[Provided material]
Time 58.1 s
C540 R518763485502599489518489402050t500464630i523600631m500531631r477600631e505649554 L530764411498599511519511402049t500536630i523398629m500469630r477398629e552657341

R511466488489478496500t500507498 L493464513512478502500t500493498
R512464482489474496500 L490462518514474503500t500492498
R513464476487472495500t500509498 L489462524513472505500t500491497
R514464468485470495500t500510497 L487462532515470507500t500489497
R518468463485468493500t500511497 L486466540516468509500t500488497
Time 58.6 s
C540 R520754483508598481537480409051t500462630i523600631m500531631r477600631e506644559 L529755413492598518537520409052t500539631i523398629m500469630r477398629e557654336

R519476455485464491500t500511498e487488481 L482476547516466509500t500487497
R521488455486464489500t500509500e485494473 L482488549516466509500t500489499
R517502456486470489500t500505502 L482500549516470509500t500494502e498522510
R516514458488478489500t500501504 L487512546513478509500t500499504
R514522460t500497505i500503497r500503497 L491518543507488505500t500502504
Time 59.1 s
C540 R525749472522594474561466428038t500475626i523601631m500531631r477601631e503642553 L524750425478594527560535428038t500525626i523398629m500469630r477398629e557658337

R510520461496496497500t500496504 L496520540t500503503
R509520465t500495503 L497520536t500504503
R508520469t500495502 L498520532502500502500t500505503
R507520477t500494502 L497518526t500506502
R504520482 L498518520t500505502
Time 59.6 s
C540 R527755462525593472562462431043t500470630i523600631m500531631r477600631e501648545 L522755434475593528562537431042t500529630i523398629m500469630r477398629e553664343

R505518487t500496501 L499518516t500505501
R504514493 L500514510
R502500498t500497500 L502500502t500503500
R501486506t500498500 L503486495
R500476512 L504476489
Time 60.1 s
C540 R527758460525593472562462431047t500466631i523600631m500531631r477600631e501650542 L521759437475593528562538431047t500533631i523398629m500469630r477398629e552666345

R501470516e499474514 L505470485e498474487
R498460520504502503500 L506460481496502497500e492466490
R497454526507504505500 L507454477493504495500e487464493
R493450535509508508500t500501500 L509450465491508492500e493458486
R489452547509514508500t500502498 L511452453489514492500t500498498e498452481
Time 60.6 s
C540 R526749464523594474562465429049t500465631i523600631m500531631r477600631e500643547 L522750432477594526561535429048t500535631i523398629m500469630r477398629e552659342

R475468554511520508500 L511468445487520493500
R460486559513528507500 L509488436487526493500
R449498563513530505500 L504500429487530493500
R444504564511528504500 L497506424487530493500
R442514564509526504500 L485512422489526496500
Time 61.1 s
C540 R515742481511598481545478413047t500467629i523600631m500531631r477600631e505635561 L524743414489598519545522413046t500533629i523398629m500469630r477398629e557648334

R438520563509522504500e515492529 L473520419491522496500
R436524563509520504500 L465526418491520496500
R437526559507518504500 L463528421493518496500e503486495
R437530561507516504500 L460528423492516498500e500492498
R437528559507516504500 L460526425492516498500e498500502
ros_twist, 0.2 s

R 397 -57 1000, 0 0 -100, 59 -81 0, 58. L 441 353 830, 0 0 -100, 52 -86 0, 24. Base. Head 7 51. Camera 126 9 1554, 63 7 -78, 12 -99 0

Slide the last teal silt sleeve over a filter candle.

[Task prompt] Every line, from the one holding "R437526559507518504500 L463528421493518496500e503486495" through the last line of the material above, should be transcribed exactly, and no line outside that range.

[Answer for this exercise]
R437526559507518504500 L463528421493518496500e503486495
R437530561507516504500 L460528423492516498500e500492498
R437528559507516504500 L460526425492516498500e498500502
ros_twist, 0.2 s

R 397 -57 1000, 0 0 -100, 59 -81 0, 58. L 441 353 830, 0 0 -100, 52 -86 0, 24. Base. Head 7 51. Camera 126 9 1554, 63 7 -78, 12 -99 0

Slide the last teal silt sleeve over a filter candle.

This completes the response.